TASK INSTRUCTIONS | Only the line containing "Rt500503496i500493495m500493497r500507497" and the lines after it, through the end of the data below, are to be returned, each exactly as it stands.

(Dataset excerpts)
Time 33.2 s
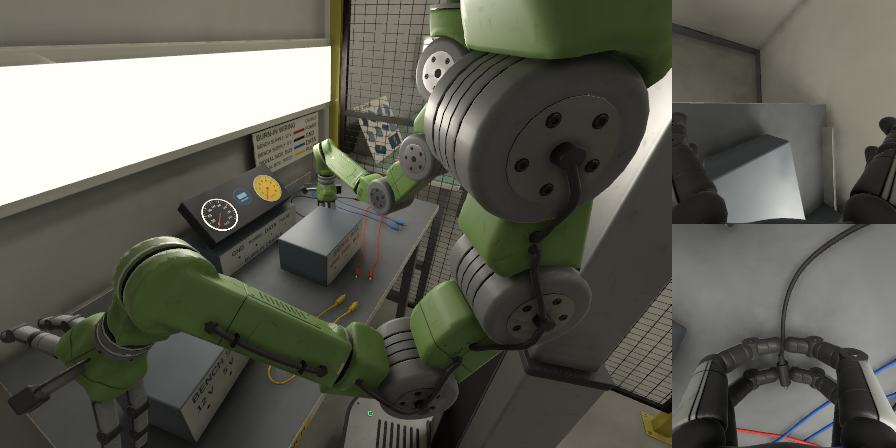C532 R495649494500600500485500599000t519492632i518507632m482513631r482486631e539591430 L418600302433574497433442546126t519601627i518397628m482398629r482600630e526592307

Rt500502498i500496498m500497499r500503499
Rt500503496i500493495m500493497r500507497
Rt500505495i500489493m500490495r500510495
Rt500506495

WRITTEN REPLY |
Rt500503496i500493495m500493497r500507497
Rt500505495i500489493m500490495r500510495
Rt500506495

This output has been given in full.